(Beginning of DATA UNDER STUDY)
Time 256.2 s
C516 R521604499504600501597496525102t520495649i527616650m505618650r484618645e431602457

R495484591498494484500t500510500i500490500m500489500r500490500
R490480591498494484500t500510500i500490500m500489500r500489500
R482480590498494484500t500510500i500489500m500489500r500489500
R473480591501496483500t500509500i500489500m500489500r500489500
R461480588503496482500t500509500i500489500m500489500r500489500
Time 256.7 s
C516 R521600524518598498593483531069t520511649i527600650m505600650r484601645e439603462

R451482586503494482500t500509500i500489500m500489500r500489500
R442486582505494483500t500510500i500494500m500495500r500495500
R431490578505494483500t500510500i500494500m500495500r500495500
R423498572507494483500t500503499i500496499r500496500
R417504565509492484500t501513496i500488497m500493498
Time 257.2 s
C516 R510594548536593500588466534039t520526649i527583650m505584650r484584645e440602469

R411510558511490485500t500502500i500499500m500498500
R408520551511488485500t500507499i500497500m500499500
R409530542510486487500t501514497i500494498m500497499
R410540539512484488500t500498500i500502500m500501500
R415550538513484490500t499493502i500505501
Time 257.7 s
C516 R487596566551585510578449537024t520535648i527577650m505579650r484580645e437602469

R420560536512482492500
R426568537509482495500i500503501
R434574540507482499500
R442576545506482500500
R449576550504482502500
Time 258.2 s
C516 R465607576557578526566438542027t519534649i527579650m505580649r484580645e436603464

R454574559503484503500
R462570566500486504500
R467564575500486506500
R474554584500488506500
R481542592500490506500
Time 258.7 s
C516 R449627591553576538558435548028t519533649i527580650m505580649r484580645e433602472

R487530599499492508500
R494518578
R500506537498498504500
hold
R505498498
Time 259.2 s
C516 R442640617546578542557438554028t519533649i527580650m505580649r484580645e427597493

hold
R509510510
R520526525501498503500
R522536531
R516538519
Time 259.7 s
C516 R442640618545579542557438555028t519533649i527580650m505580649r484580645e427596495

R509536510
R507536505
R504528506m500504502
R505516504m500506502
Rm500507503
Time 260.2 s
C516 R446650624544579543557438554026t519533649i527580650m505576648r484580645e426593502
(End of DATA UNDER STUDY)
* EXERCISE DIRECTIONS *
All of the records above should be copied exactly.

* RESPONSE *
Time 256.2 s
C516 R521604499504600501597496525102t520495649i527616650m505618650r484618645e431602457

R495484591498494484500t500510500i500490500m500489500r500490500
R490480591498494484500t500510500i500490500m500489500r500489500
R482480590498494484500t500510500i500489500m500489500r500489500
R473480591501496483500t500509500i500489500m500489500r500489500
R461480588503496482500t500509500i500489500m500489500r500489500
Time 256.7 s
C516 R521600524518598498593483531069t520511649i527600650m505600650r484601645e439603462

R451482586503494482500t500509500i500489500m500489500r500489500
R442486582505494483500t500510500i500494500m500495500r500495500
R431490578505494483500t500510500i500494500m500495500r500495500
R423498572507494483500t500503499i500496499r500496500
R417504565509492484500t501513496i500488497m500493498
Time 257.2 s
C516 R510594548536593500588466534039t520526649i527583650m505584650r484584645e440602469

R411510558511490485500t500502500i500499500m500498500
R408520551511488485500t500507499i500497500m500499500
R409530542510486487500t501514497i500494498m500497499
R410540539512484488500t500498500i500502500m500501500
R415550538513484490500t499493502i500505501
Time 257.7 s
C516 R487596566551585510578449537024t520535648i527577650m505579650r484580645e437602469

R420560536512482492500
R426568537509482495500i500503501
R434574540507482499500
R442576545506482500500
R449576550504482502500
Time 258.2 s
C516 R465607576557578526566438542027t519534649i527579650m505580649r484580645e436603464

R454574559503484503500
R462570566500486504500
R467564575500486506500
R474554584500488506500
R481542592500490506500
Time 258.7 s
C516 R449627591553576538558435548028t519533649i527580650m505580649r484580645e433602472

R487530599499492508500
R494518578
R500506537498498504500
hold
R505498498
Time 259.2 s
C516 R442640617546578542557438554028t519533649i527580650m505580649r484580645e427597493

hold
R509510510
R520526525501498503500
R522536531
R516538519
Time 259.7 s
C516 R442640618545579542557438555028t519533649i527580650m505580649r484580645e427596495

R509536510
R507536505
R504528506m500504502
R505516504m500506502
Rm500507503
Time 260.2 s
C516 R446650624544579543557438554026t519533649i527580650m505576648r484580645e426593502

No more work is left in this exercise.